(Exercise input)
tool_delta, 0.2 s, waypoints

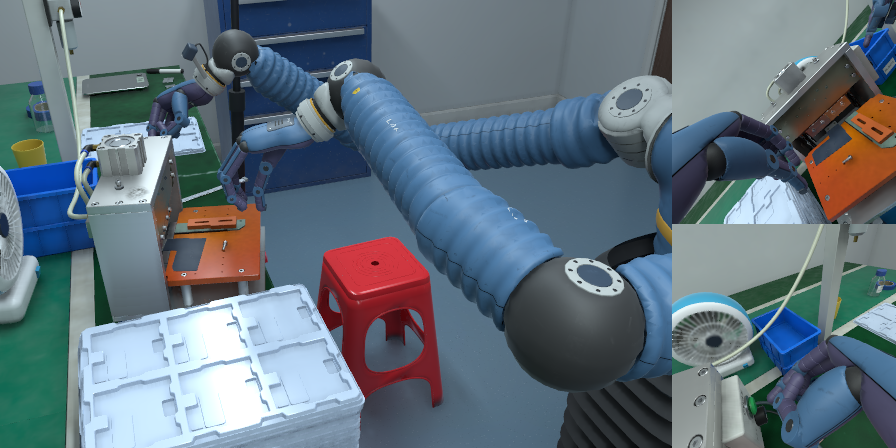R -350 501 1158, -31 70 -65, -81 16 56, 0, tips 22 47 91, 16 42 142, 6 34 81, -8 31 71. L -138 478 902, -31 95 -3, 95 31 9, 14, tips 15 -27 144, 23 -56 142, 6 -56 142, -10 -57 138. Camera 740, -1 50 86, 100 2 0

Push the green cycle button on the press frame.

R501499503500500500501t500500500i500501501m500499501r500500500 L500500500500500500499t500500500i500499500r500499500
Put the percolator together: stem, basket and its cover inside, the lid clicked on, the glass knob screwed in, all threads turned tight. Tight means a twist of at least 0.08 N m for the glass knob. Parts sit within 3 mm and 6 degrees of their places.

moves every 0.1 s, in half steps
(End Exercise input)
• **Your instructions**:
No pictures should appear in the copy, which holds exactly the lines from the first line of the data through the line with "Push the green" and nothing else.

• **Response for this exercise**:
tool_delta, 0.2 s, waypoints

R -350 501 1158, -31 70 -65, -81 16 56, 0, tips 22 47 91, 16 42 142, 6 34 81, -8 31 71. L -138 478 902, -31 95 -3, 95 31 9, 14, tips 15 -27 144, 23 -56 142, 6 -56 142, -10 -57 138. Camera 740, -1 50 86, 100 2 0

Push the green cycle button on the press frame.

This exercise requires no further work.